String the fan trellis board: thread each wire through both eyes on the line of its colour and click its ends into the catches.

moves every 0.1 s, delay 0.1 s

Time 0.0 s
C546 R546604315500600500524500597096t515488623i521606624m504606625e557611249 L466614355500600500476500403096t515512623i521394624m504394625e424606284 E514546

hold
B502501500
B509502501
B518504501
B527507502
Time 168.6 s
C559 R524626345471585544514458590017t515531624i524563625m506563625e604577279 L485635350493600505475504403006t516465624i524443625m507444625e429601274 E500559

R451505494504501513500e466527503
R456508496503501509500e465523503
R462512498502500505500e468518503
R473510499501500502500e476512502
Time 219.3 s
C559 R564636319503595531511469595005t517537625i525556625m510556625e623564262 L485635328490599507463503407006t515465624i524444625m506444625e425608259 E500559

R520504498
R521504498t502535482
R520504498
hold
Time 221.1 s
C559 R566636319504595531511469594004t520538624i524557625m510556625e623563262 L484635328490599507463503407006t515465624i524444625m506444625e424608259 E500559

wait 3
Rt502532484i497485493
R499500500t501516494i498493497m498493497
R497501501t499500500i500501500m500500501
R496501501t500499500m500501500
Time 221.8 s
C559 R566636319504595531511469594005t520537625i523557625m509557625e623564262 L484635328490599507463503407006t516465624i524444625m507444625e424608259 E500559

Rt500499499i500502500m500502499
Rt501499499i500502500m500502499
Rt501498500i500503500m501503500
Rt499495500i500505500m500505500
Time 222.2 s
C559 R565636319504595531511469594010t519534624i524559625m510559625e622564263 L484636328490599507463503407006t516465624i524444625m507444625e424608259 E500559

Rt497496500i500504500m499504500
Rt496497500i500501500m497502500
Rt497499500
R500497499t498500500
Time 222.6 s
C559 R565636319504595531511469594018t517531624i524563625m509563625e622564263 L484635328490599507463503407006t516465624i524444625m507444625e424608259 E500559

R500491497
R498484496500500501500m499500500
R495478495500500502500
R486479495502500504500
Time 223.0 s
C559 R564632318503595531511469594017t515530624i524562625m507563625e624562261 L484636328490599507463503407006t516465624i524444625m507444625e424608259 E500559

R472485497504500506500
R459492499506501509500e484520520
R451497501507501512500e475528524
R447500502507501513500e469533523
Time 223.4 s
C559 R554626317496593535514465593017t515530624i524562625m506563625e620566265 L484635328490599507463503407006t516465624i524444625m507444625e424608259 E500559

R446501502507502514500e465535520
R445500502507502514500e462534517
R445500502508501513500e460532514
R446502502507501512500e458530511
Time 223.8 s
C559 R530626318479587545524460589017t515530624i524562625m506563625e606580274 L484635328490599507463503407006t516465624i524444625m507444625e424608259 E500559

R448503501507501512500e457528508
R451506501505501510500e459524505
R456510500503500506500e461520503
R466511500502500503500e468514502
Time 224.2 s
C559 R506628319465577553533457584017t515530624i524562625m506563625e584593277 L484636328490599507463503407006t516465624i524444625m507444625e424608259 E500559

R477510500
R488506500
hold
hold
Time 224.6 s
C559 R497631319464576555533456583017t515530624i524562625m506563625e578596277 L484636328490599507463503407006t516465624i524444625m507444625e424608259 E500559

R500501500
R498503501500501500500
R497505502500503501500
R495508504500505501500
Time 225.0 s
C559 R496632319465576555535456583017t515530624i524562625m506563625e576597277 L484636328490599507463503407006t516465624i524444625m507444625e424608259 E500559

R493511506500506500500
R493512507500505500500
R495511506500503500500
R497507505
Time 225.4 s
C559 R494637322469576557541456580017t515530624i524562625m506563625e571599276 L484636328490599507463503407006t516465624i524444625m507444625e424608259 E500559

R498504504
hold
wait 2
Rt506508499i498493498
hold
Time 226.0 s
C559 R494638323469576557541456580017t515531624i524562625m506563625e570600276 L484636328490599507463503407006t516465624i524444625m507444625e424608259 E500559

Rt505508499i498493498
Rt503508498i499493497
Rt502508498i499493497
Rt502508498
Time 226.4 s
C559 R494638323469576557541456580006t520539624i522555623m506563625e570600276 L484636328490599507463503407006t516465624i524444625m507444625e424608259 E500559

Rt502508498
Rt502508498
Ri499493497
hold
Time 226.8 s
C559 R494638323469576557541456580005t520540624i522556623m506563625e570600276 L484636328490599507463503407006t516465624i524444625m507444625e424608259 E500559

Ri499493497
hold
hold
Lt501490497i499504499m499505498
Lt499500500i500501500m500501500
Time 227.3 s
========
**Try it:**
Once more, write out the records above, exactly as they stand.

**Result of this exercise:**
String the fan trellis board: thread each wire through both eyes on the line of its colour and click its ends into the catches.

moves every 0.1 s, delay 0.1 s

Time 0.0 s
C546 R546604315500600500524500597096t515488623i521606624m504606625e557611249 L466614355500600500476500403096t515512623i521394624m504394625e424606284 E514546

hold
B502501500
B509502501
B518504501
B527507502
Time 168.6 s
C559 R524626345471585544514458590017t515531624i524563625m506563625e604577279 L485635350493600505475504403006t516465624i524443625m507444625e429601274 E500559

R451505494504501513500e466527503
R456508496503501509500e465523503
R462512498502500505500e468518503
R473510499501500502500e476512502
Time 219.3 s
C559 R564636319503595531511469595005t517537625i525556625m510556625e623564262 L485635328490599507463503407006t515465624i524444625m506444625e425608259 E500559

R520504498
R521504498t502535482
R520504498
hold
Time 221.1 s
C559 R566636319504595531511469594004t520538624i524557625m510556625e623563262 L484635328490599507463503407006t515465624i524444625m506444625e424608259 E500559

wait 3
Rt502532484i497485493
R499500500t501516494i498493497m498493497
R497501501t499500500i500501500m500500501
R496501501t500499500m500501500
Time 221.8 s
C559 R566636319504595531511469594005t520537625i523557625m509557625e623564262 L484635328490599507463503407006t516465624i524444625m507444625e424608259 E500559

Rt500499499i500502500m500502499
Rt501499499i500502500m500502499
Rt501498500i500503500m501503500
Rt499495500i500505500m500505500
Time 222.2 s
C559 R565636319504595531511469594010t519534624i524559625m510559625e622564263 L484636328490599507463503407006t516465624i524444625m507444625e424608259 E500559

Rt497496500i500504500m499504500
Rt496497500i500501500m497502500
Rt497499500
R500497499t498500500
Time 222.6 s
C559 R565636319504595531511469594018t517531624i524563625m509563625e622564263 L484635328490599507463503407006t516465624i524444625m507444625e424608259 E500559

R500491497
R498484496500500501500m499500500
R495478495500500502500
R486479495502500504500
Time 223.0 s
C559 R564632318503595531511469594017t515530624i524562625m507563625e624562261 L484636328490599507463503407006t516465624i524444625m507444625e424608259 E500559

R472485497504500506500
R459492499506501509500e484520520
R451497501507501512500e475528524
R447500502507501513500e469533523
Time 223.4 s
C559 R554626317496593535514465593017t515530624i524562625m506563625e620566265 L484635328490599507463503407006t516465624i524444625m507444625e424608259 E500559

R446501502507502514500e465535520
R445500502507502514500e462534517
R445500502508501513500e460532514
R446502502507501512500e458530511
Time 223.8 s
C559 R530626318479587545524460589017t515530624i524562625m506563625e606580274 L484635328490599507463503407006t516465624i524444625m507444625e424608259 E500559

R448503501507501512500e457528508
R451506501505501510500e459524505
R456510500503500506500e461520503
R466511500502500503500e468514502
Time 224.2 s
C559 R506628319465577553533457584017t515530624i524562625m506563625e584593277 L484636328490599507463503407006t516465624i524444625m507444625e424608259 E500559

R477510500
R488506500
hold
hold
Time 224.6 s
C559 R497631319464576555533456583017t515530624i524562625m506563625e578596277 L484636328490599507463503407006t516465624i524444625m507444625e424608259 E500559

R500501500
R498503501500501500500
R497505502500503501500
R495508504500505501500
Time 225.0 s
C559 R496632319465576555535456583017t515530624i524562625m506563625e576597277 L484636328490599507463503407006t516465624i524444625m507444625e424608259 E500559

R493511506500506500500
R493512507500505500500
R495511506500503500500
R497507505
Time 225.4 s
C559 R494637322469576557541456580017t515530624i524562625m506563625e571599276 L484636328490599507463503407006t516465624i524444625m507444625e424608259 E500559

R498504504
hold
wait 2
Rt506508499i498493498
hold
Time 226.0 s
C559 R494638323469576557541456580017t515531624i524562625m506563625e570600276 L484636328490599507463503407006t516465624i524444625m507444625e424608259 E500559

Rt505508499i498493498
Rt503508498i499493497
Rt502508498i499493497
Rt502508498
Time 226.4 s
C559 R494638323469576557541456580006t520539624i522555623m506563625e570600276 L484636328490599507463503407006t516465624i524444625m507444625e424608259 E500559

Rt502508498
Rt502508498
Ri499493497
hold
Time 226.8 s
C559 R494638323469576557541456580005t520540624i522556623m506563625e570600276 L484636328490599507463503407006t516465624i524444625m507444625e424608259 E500559

Ri499493497
hold
hold
Lt501490497i499504499m499505498
Lt499500500i500501500m500501500
Time 227.3 s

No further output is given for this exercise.